Applying Lessons Learned from a Global Climate Petascale Data Repository to other Scientific Research Domains

Clare Richards1, Kate Snow2, Chris Allen3, Matt Nethery4, Kelsey Druken5, Ben Evans6

1Australian National University, Canberra, Australia,

2Australian National University, Canberra, Australia,

3Australian National University, Canberra, Australia,

4Australian National University, Canberra, Australia,

5Australian National University, Canberra, Australia,

6Australian National University, Canberra, Australia,



NCI has established a combined Big Data/Compute repository for National Reference Data Collections supported through the former Research Data Services (RDS) project in which NCI led the management of the Earth System, Environmental and Geoscience Data Services, comprised primarily of Climate and Weather, Satellite Earth Observations and Geophysics data. NCI has over 15 years of experience working with these multiple domains and building the capacity, infrastructure and skills to manage this, and making the data suitable for use across these domains, as well as for uses beyond those of the domain that generated the data. Over recent years it has become apparent that as data volumes grow, then discovery and reproducibility of research and workflows have to be efficient, and internationally agreed standards, data services, data accessibility and data management practices all become critically important.

One major driver for developing this type of combined Big Data/Compute infrastructure has been to address the needs of the Australian Climate community.
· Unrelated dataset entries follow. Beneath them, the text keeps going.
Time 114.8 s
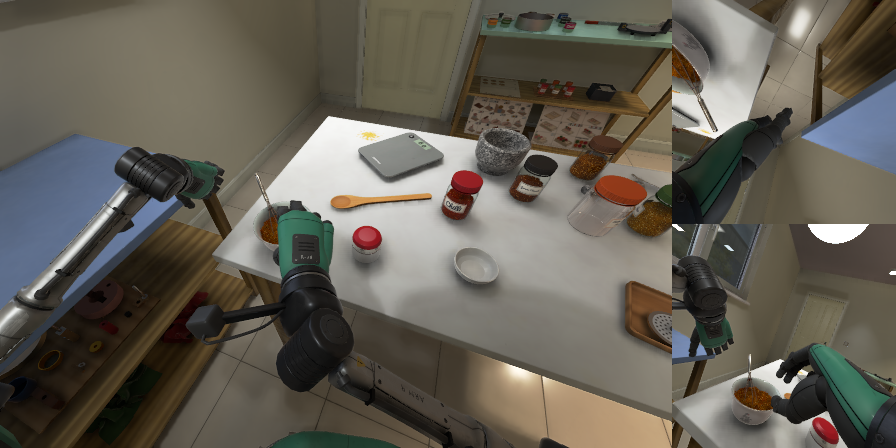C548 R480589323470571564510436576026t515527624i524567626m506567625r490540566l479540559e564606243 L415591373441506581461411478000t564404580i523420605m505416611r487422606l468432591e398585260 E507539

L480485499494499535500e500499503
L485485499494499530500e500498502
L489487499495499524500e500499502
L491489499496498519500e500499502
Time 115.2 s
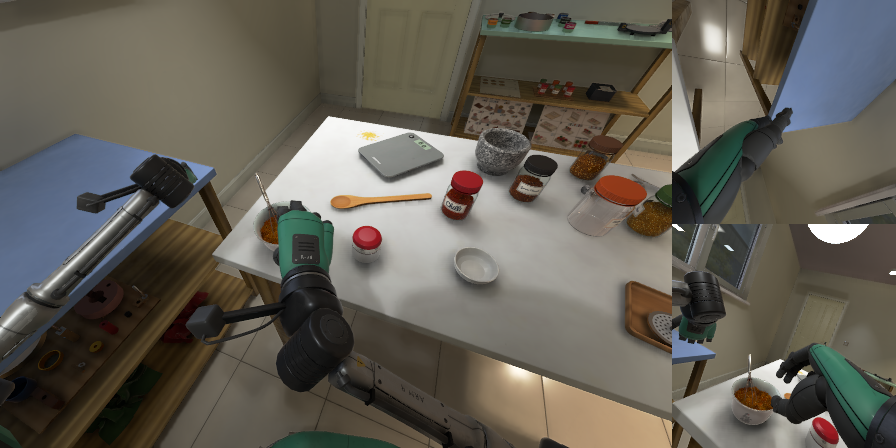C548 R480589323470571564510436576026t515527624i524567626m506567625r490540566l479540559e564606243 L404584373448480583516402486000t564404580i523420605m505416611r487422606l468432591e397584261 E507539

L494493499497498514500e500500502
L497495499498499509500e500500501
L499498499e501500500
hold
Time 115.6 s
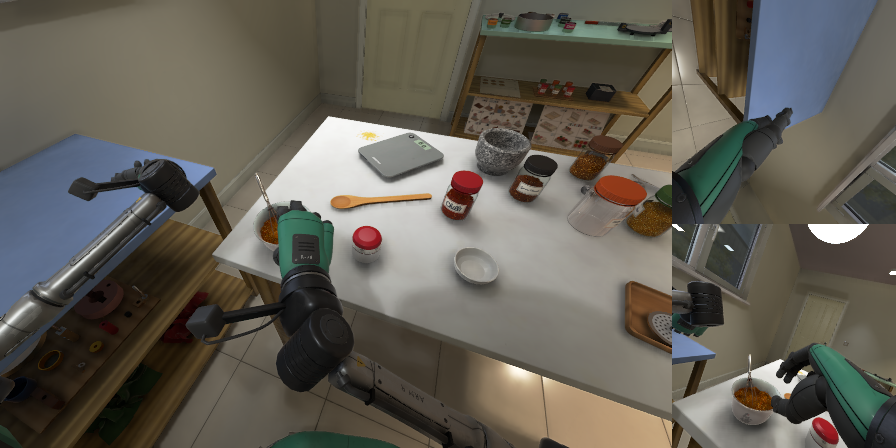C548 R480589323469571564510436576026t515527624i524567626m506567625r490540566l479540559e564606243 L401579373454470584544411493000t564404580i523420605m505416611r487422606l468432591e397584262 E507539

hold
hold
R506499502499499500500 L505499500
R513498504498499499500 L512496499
This national priority research area is one of the most computationally demanding and data-intensive in the environmental sciences. Such data needs to reside within a focused national centre to handle the scale and dimensions of the requirements, including computation to generate the data, the computational capacity to analyse this data and the expertise to manage very large and complex data collections. A large proportion of climate data comes from the World Climate Research Programme’s Coupled Model Intercomparison Project (CMIP) and is managed and shared by an international and collaborative infrastructure called the Earth Systems Grid Federation (ESGF).

In the not too distant past the CMIP data was shipped around the globe on several hard drives. The data was difficult to keep up to date and share with all the researchers who needed access. Indeed, the data generated for CMIP has always outstripped the capacity to share. However, the volumes of data quickly grew beyond a capacity to distribute in a timely fashion.  For example, for CMIP3 in 2001 the data was the order of 10TB but by 2013 CMIP5 required 1 PB, and CMIP6 is predicted to be at least 20PB. The sheer size and complexity of the CMIP data collection makes it impossible for repositories to manage in isolation, as it is both difficult and costly to manage multiple copies of data for individual users. For climate researchers, being able to access and search such large volumes of globally distributed data for individual files that match specific criteria can be like finding several needles in many haystacks!


To solve this problem the ESGF, an international collaboration led by the US Department of Energy, was set up to improve the storage and sharing of the rapidly expanding petascale datasets used in Climate research globally. Since its establishment more than 10 years ago, the ESGF has continued to grow and now manages tens of petabytes of climate science and other data at dozens of sites distributed around the globe. NCI has been a Tier 1 node of the ESGF since 2009 and has invested significantly in the development of the infrastructure, the evolution of Big Data management practices, and expertise to support this international collaboration. Developing such a capability requires a long-term commitment to harmonising and maintaining a ‘system for the management, access and analysis of climate data’ that meets global community protocols whilst respecting local access policies. [1]

As an international coordinated activity, the ESGF requires intense collaboration between the data generators and repository/node partners to ensure adherence to standards and protocols that create a robust, dependable and sustainable infrastructure that improves data discovery and use across the whole global network while supporting use in the local environment. To make the system work, each node/repository is managed independently but each agrees to adhere to common ESGF protocols, software and interfaces including:

  • Data and metadata complies with agreed standards and conventions;
  • Version control protocols, common vocabularies, and ‘Data Reference Syntax’; and
  • Consistent publication requirements across the distributed network.

APPLYING the Benefits to other Domains

One of the benefits of all participants adhering to the ESGF protocols is that a Climate researcher in Australia can search and access data locally or internationally across all participating repositories, and be confident that the data can be reliably used. This is important for scientific collaboration and sharing, verification of research, and reproducibility of results – increasingly important for the publication of research papers.  The ESGF model also demonstrates that the depth of expertise required to ensure that climate data keeps up with international standards and trends cannot be replicated across all participating nodes/repositories. However, smaller repositories can benefit from the collaborations which not only help define the standards and protocols required, but also provide expertise to develop the tools to manage this important globally distributed peta-scale data collection.

With the Big Data problem increasingly affecting other research domains there is so much that can be learned from the ESGF model of international collaboration to deliver value to other major research communities, particularly those that are seeking to be part of a shared global data services network and move beyond managing individual stores of downloadable data files.


  1. The Earth System Grid Federation, Design. [Last accessed 22 June 2018].
  2. The Coupled Model Intercomparison Project (CMIP) [Last accessed 22 June 2018].
  3. The Earth System Grid Federation. [Last accessed 22 June 2018].


Clare Richards is the Senior HPC Innovations Project Manager at the National Computational Infrastructure (NCI). She manages several projects and activities within the Research, Engagement and Initiatives area, including the Climate Science Data Enhanced Virtual Laboratory and other collaborative projects with NCI partners. Prior to joining ANU in 2015, she had a lengthy and diverse career at the Bureau of Meteorology and has also dabbled in marketing and media.